This indicates that the Jacobian truly is sparse, with no explicit zeroes visible.

dagewa · 2022-03-10T11:35:08Z

Likewise for P1

In this case there are a very small number of explicit zeroes visible, which are when we get crystal parameters that cannot be determined for particular reflections (e.g. length of unit cell vector parallel to the beam at some orientation).

dagewa · 2022-03-10T11:49:01Z

This branch does not change the default refinement engine, only the sparseness of the Jacobian. One thing that seemed worth exploring is whether setting engine=SparseLevMar makes a difference, as this would use not only a sparse Jacobian, but a sparse normal matrix as well.

engine=LevMar (default)

Command being timed: "dials.refine scan_varying=True track_jacobian_structure=True ../i23.expt ../i23.refl max_iterations=1"
	User time (seconds): 115.05
	System time (seconds): 3.99
	Percent of CPU this job got: 99%
	Elapsed (wall clock) time (h:mm:ss or m:ss): 1:59.51
	Average shared text size (kbytes): 0
	Average unshared data size (kbytes): 0
	Average stack size (kbytes): 0
	Average total size (kbytes): 0
	Maximum resident set size (kbytes): 6948076
	Average resident set size (kbytes): 0
	Major (requiring I/O) page faults: 0
	Minor (reclaiming a frame) page faults: 4550607
	Voluntary context switches: 66
	Involuntary context switches: 628
	Swaps: 0
	File system inputs: 2008
	File system outputs: 1423256
	Socket messages sent: 0
	Socket messages received: 0
	Signals delivered: 0
	Page size (bytes): 4096
	Exit status: 0

engine=SparseLevMar

Command being timed: "dials.refine scan_varying=True track_jacobian_structure=True ../i23.expt ../i23.refl max_iterations=1 engine=SparseLevMar"
	User time (seconds): 110.34
	System time (seconds): 6.96
	Percent of CPU this job got: 99%
	Elapsed (wall clock) time (h:mm:ss or m:ss): 1:57.84
	Average shared text size (kbytes): 0
	Average unshared data size (kbytes): 0
	Average stack size (kbytes): 0
	Average total size (kbytes): 0
	Maximum resident set size (kbytes): 10517444
	Average resident set size (kbytes): 0
	Major (requiring I/O) page faults: 0
	Minor (reclaiming a frame) page faults: 8899464
	Voluntary context switches: 47
	Involuntary context switches: 903
	Swaps: 0
	File system inputs: 0
	File system outputs: 1423272
	Socket messages sent: 0
	Socket messages received: 0
	Signals delivered: 0
	Page size (bytes): 4096
	Exit status: 0

No, that didn't help!
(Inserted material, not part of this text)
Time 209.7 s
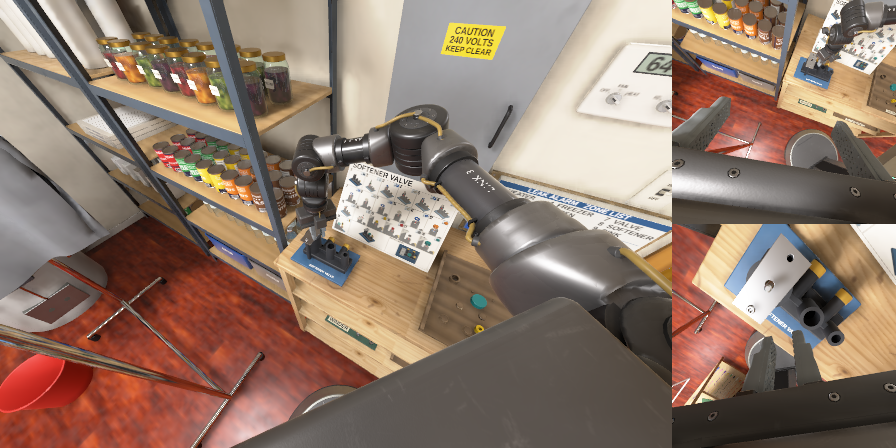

Peak memory requirements for SparseLevMar are 1.5 times higher than LevMar (for this job)

dagewa · 2022-03-10T12:02:33Z

The purpose of this branch is to properly account for sparseness during gradient calculations for scan-varying refinement. The plots indicate that has been achieved. However, it appears this only translates to a modest improvement in overall performance of dials.refine. Further reduction in the memory footprint would have to be explored outside the gradient calculations. I don't think that should occur on this branch though.

dagewa · 2022-03-10T14:19:22Z

Ok, something strange going on here. I tried a full scan-varying run on branch vs main, and I get a very significant difference in run time and memory requirements. The branch takes 1/3 of the time and uses 1/3 of the memory than main. At least, according to mprof. I'll follow up with /usr/bin/time -v runs next.

Command: dials.python -m mprof run /home/fcx32934/sw/cctbx/modules/dials/command_line/refine.py ../i23.expt ../i23.refl scan_varying=true

branch

main

dagewa · 2022-03-10T15:08:06Z

branch

	Command being timed: "dials.refine ../i23.expt ../i23.refl scan_varying=true log=branch.log"
	User time (seconds): 356.22
	System time (seconds): 4.47
	Percent of CPU this job got: 99%
	Elapsed (wall clock) time (h:mm:ss or m:ss): 6:01.25
	Average shared text size (kbytes): 0
	Average unshared data size (kbytes): 0
	Average stack size (kbytes): 0
	Average total size (kbytes): 0
	Maximum resident set size (kbytes): 6992504
	Average resident set size (kbytes): 0
	Major (requiring I/O) page faults: 0
	Minor (reclaiming a frame) page faults: 4970387
	Voluntary context switches: 201
	Involuntary context switches: 7777
	Swaps: 0
	File system inputs: 64
	File system outputs: 1423488
	Socket messages sent: 0
	Socket messages received: 0
	Signals delivered: 0
	Page size (bytes): 4096
	Exit status: 0

main

	Command being timed: "dials.refine ../i23.expt ../i23.refl scan_varying=true log=main.log"
	User time (seconds): 1486.89
	System time (seconds): 74.38
	Percent of CPU this job got: 99%
	Elapsed (wall clock) time (h:mm:ss or m:ss): 26:02.26
	Average shared text size (kbytes): 0
	Average unshared data size (kbytes): 0
	Average stack size (kbytes): 0
	Average total size (kbytes): 0
	Maximum resident set size (kbytes): 18652552
	Average resident set size (kbytes): 0
	Major (requiring I/O) page faults: 0
	Minor (reclaiming a frame) page faults: 105010952
	Voluntary context switches: 293
	Involuntary context switches: 8726
	Swaps: 0
	File system inputs: 152
	File system outputs: 1423208
	Socket messages sent: 0
	Socket messages received: 0
	Signals delivered: 0
	Page size (bytes): 4096
	Exit status: 0

The branch is better than 4 times faster and uses almost three times less memory

I note a difference with @graeme-winter's runs is that I set scan_varying=True rather than leaving it as Auto. Maybe something about doing the static run first is then entering the wrong code path on the scan-varying run, and then not getting the benefit on the branch. I'll try that next.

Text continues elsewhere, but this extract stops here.